- Born: May 20, 1940 Thorp, Wisconsin, U.S.
- Died: September 23, 2024 (aged 84) Toronto, Ontario, Canada
- Occupation: Actor
- Years active: 1968–2012

= Gary Reineke =

American-Canadian actor (1940–2024)

Gary Allen Reineke (May 20, 1940 – September 23, 2024) was an American actor based in Canada.

== Life and career ==
Reineke was born in Thorp, Wisconsin, on May 20, 1940, and graduated from the University of Wisconsin–Eau Claire.

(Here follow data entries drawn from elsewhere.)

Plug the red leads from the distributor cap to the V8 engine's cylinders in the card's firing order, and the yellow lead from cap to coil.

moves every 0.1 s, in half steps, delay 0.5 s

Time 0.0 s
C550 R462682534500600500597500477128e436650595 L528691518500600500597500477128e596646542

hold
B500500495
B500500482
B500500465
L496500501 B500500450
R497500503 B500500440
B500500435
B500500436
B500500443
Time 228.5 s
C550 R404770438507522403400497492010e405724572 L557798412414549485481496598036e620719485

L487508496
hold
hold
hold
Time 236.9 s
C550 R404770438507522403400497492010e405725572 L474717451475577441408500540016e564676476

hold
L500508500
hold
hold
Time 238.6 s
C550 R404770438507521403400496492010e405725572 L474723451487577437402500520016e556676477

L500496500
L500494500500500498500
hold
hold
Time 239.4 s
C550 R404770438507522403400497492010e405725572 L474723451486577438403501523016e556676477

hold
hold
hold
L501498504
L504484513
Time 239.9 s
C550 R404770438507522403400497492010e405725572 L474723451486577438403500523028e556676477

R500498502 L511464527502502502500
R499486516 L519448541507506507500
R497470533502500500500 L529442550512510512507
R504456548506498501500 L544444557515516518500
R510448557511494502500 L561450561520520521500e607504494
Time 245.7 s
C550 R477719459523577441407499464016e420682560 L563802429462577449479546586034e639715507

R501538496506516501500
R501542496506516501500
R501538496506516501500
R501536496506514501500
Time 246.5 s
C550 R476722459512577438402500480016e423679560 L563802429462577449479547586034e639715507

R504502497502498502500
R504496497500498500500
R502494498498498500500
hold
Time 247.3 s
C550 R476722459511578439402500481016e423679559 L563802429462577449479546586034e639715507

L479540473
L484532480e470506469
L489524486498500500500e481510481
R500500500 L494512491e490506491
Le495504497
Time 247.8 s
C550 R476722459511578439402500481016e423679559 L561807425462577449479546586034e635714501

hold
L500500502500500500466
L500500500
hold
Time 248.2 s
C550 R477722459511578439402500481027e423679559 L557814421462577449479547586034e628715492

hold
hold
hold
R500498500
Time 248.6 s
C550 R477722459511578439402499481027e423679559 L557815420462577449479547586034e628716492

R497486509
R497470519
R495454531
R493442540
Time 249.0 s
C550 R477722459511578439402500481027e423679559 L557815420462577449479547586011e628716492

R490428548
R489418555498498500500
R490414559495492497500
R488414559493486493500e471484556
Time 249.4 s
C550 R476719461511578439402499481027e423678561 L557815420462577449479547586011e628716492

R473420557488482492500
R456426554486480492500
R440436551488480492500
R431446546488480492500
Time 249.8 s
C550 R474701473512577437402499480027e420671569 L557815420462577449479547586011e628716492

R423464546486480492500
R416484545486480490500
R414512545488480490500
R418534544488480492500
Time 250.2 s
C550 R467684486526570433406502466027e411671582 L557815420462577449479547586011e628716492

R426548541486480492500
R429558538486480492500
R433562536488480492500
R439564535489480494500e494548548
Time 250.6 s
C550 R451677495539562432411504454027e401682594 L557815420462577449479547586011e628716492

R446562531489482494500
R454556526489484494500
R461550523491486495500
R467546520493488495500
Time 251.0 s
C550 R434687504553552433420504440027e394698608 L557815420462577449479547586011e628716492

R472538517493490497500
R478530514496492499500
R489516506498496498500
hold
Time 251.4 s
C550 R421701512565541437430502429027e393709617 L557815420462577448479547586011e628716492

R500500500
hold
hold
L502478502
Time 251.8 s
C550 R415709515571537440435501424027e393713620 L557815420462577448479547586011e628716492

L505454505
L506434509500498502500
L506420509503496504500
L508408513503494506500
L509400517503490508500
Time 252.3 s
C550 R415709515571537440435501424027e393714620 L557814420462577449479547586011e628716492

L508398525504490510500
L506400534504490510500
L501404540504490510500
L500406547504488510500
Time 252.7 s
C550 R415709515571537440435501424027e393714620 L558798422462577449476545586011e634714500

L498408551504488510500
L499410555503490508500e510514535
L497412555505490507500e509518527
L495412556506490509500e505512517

Reineke appeared in more than 80 films from 1974, and was a Genie Award nominee for Best Supporting Actor at the 4th Genie Awards in 1983 for his performance in The Grey Fox.

Reineke died at Mount Sinai Hospital in Toronto, on September 23, 2024, at the age of 84.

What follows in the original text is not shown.